Taliban fighters put their weapon down after they joined the...

Taliban fighters put their weapon down after they joined the Afghan government forces during a ceremony in Herat on January 5, 2012. Nine fighters left the Taliban to join government forces in western Afghanistan. Credit: Getty/AREF KARIMI

Rajan Menon is a professor of international relations at Lehigh University. This is from the Los Angeles Times.

 

The Taliban's on-again, off-again approach to negotiations on a political settlement appears to be on again. Or so it seems from the announcement last week that it will open an office in Qatar to have a secure "address" (the diplomatic term of art) from which it can participate in talks.

Even those optimistic about the prospects for a deal strong enough to actually end the war in Afghanistan are treading warily, lacing prognostications with caveats. And rightly so in light of what has happened in the past.

In November 2010, for example, an impostor posing as a top Taliban emissary seeking to begin a peace process with the Afghan government purloined a huge stash of cash earmarked to grease the skids and get things moving. Less than a year later, Burhanuddin Rabbani, the head of a committee appointed by Afghan president Hamid Karzai to initiate talks with the Taliban, was blown up by a visitor who concealed a bomb in his turban. Police said the visitor claimed to be carrying a message from the Taliban.

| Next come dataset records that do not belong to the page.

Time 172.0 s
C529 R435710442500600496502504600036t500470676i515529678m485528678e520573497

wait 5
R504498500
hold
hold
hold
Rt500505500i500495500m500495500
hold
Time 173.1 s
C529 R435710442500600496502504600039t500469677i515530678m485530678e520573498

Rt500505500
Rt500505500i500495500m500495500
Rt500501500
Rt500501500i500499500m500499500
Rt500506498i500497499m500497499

Apart from uncertainty about the Taliban, the ambivalence -- and even opposition -- of other interested parties clouds the prospects for serious peace talks. Pakistan worries that the United States might cut a deal with the Taliban that reduces the advantages Islamabad has by virtue of its special contacts with the Taliban leadership. The Tajiks in Afghanistan (the largest ethnic group after the Pashtuns, the Taliban's base) revile the Taliban, having fought them intermittently from 1996 to 2001.

Then there's Karzai, a Pashtun, who was initially opposed to giving the Taliban a perch in Qatar. He, rightly, sees America's interest in negotiating with the Taliban -- whose leaders want to deal directly with the United States, not the government in Kabul -- as evidence of war fatigue. His question: Will the Americans reach a face-saving accord and leave me to deal with the Taliban?

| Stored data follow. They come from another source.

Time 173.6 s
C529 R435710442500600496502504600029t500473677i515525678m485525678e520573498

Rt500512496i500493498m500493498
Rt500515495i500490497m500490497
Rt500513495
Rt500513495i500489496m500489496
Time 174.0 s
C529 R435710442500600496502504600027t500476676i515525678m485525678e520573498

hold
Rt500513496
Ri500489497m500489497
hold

But the talks are likely to proceed, albeit with uncertain results, because of a convergence of interests between the Obama administration and the Taliban.

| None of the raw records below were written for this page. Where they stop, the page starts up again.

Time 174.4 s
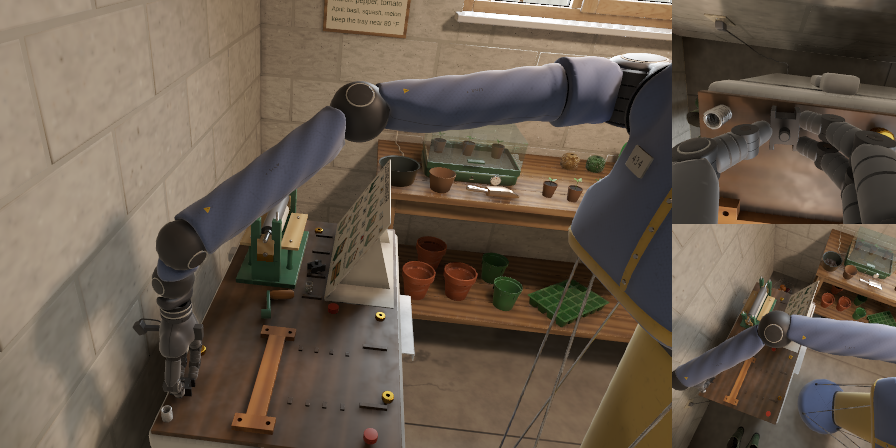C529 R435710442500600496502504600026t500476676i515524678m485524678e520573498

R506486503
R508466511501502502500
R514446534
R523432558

President Barack Obama has insisted that the conflict in Afghanistan has no military solution. His rationale for the 2009 surge that added 30,000 troops was that the Taliban had to be squeezed before its leaders would negotiate in good faith. Since then, he has set out to diminish America's military role: 10,000 troops were withdrawn late last year, an additional 23,000 are to return home by this fall, and the president wants all major combat operations terminated before the end of 2014. But U.S. hawks have lambasted Obama's disengagement, claiming that it will reverse the gains of the surge, demoralize Afghans and convince the Taliban that victory is nigh.

Given the election season, anti-exit vitriol will increase, and Obama needs political cover. So it is valuable to show that the Taliban has in fact been battered enough to bargain and that the withdrawal is proceeding under prudent circumstances.

For its part, the Taliban has suffered serious losses because of the surge and stepped-up drone attacks. It believes that the talks will sow doubts in Afghanistan about America's staying power -- thus giving it a psychological edge.

True, the Taliban has said in the past that it won't negotiate until foreign troops depart. But it can spin the talks as a win by boasting that the United States was forced to bargain because the Taliban proved invincible.

The Taliban and Obama have this much in common: Both want a reduction in American forces, albeit for very different reasons. A cessation -- even a diminution -- of the war makes it more likely that Obama can implement his timetable.

The Taliban's adage has been that the Americans have the watches but it has the time. Its leaders know that the insurgency lacks the muscle to defeat U.S. troops, but that's never been the Taliban's strategy. Its plan all along has been to persist till war weariness and the weakening of allied support nudge the United States toward the exit. There's no distinction between war and peace in the Taliban's mind. The new address in Qatar isn't a case of the Taliban crying uncle -- it's a new phase in a long struggle.